Le savoir indigène peut-il sauver le récif ?

Le savoir indigène peut-il sauver le récif ?

Les Australiens indigènes s’occupent de la Grande Barrière de Corail depuis des millénaires et invitent désormais les voyageurs à découvrir leurs connaissances ancestrales.

« Seules quelques centaines de personnes ont vu cet endroit », a déclaré notre guide aborigène, Vince Harrigan, un homme de Balngarrawarra, alors que nous regardions un abri sous roche en grès recouvert de barramundi dodus, de crocodiles hachurés et de figures d’esprits étranges peintes par ses ancêtres il y a longtemps.

Les anciennes galeries d’art rupestre que nous avons visitées font partie des centaines, voire des milliers, de sites culturels aborigènes cachés dans la savane tropicale sauvage de Normanby Station, une vaste ferme d’élevage près de Cooktown sur la péninsule de Cape York dans le Queensland, le port continental le plus proche d’Australie. à la Grande Barrière de Corail.

En partageant celui-ci avec les touristes en tant que guide avec Culture Connect, Harrigan ne fournit pas seulement à sa famille un revenu durable. Avec la moitié de la journée complète Rock Art & Ranger Tour dédié à la visite des projets de gardes forestiers de Balngarrawarra, c’est également l’occasion de montrer comment les connaissances traditionnelles sont utilisées pour empêcher le ruissellement de sédiments de se déverser dans la rivière Normanby et sur le récif classé au patrimoine mondial – où l’on pense créer l’environnement idéal pour des étoiles de mer à couronne d’épines mangeuses de corail pour prospérer.

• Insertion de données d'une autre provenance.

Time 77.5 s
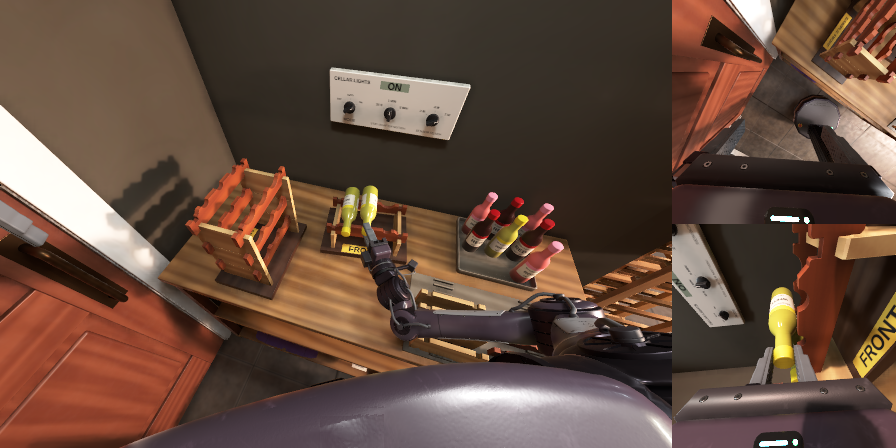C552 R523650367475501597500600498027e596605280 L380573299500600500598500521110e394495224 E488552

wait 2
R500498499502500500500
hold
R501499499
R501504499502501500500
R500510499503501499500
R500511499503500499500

« Après plus de 100 ans de bétail et d’animaux sauvages errant dans ce pays, les ravins d’érosion sont devenus de plus en plus gros », a expliqué Harrigan, qui a travaillé aux côtés d’experts en érosion de l’Université Griffith du Queensland pour y remédier. « Nous avons utilisé des techniques traditionnelles de gestion des terres comme le brûlage pour faire repousser les herbes indigènes et stabiliser le sol. »

Les rangers de Balngarrawarra sont soutenus par le programme de gardes forestiers autochtones du gouvernement du Queensland, qui offre des emplois et une formation pour renforcer les activités d’intendance menées par les quelque 70 groupes de gardiens traditionnels vivant le long des 2 300 km de la Grande Barrière de Corail pendant des dizaines de des milliers d’années. Un nombre croissant de ces gardiens invitent désormais les voyageurs à découvrir leurs connaissances ancestrales à travers le tourisme, démontrant ainsi l’importance de la protection des récifs pour des raisons culturelles et environnementales.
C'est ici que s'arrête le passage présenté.